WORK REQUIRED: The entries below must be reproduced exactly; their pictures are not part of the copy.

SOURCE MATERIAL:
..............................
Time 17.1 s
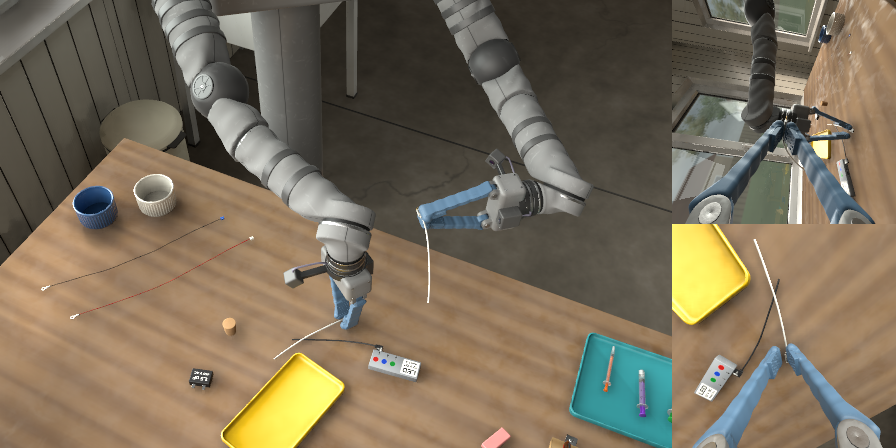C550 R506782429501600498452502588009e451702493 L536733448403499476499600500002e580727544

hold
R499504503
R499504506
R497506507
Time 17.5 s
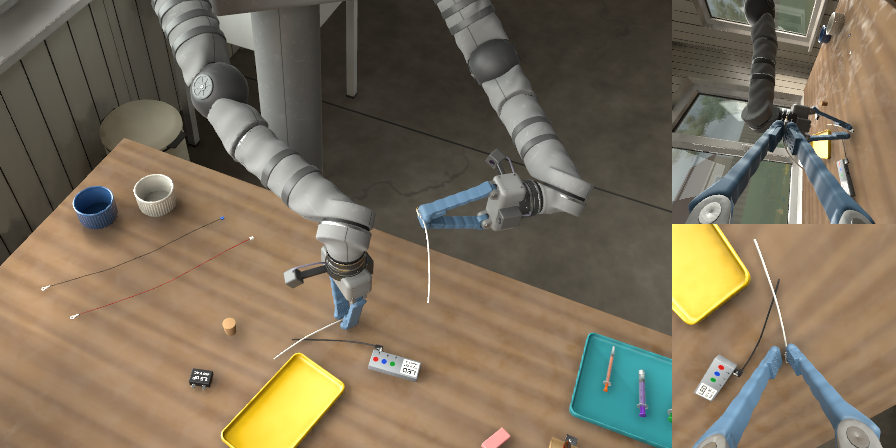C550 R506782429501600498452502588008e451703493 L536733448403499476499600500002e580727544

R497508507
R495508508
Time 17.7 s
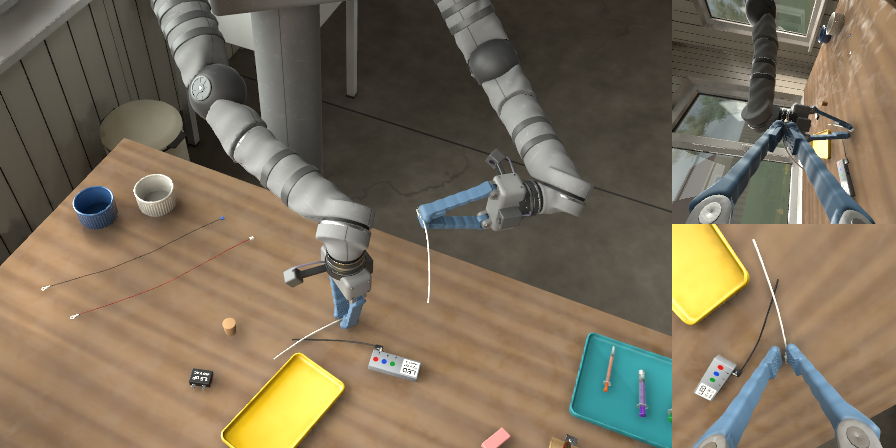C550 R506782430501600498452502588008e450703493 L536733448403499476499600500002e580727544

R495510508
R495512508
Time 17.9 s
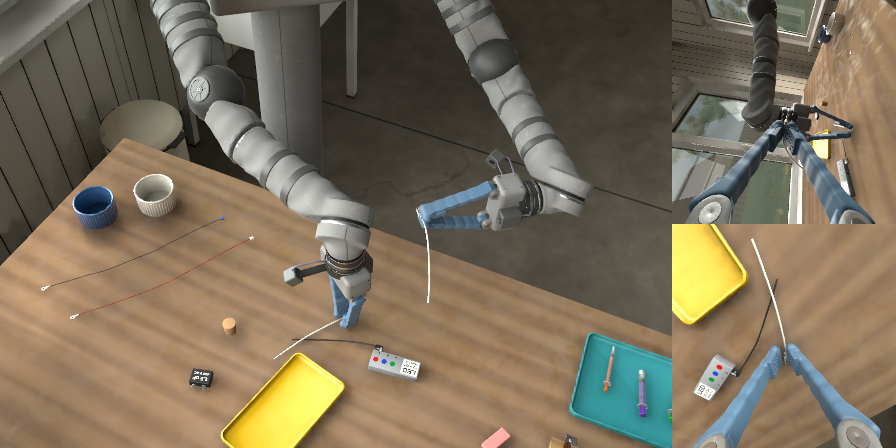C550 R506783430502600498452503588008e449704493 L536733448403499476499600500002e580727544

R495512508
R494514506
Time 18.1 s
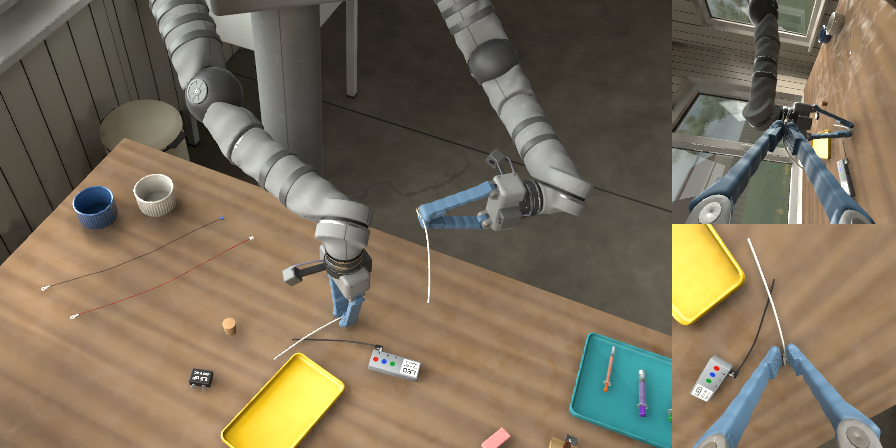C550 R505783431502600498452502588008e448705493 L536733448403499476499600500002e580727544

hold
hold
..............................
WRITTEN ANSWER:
Time 17.1 s
C550 R506782429501600498452502588009e451702493 L536733448403499476499600500002e580727544

hold
R499504503
R499504506
R497506507
Time 17.5 s
C550 R506782429501600498452502588008e451703493 L536733448403499476499600500002e580727544

R497508507
R495508508
Time 17.7 s
C550 R506782430501600498452502588008e450703493 L536733448403499476499600500002e580727544

R495510508
R495512508
Time 17.9 s
C550 R506783430502600498452503588008e449704493 L536733448403499476499600500002e580727544

R495512508
R494514506
Time 18.1 s
C550 R505783431502600498452502588008e448705493 L536733448403499476499600500002e580727544

hold
hold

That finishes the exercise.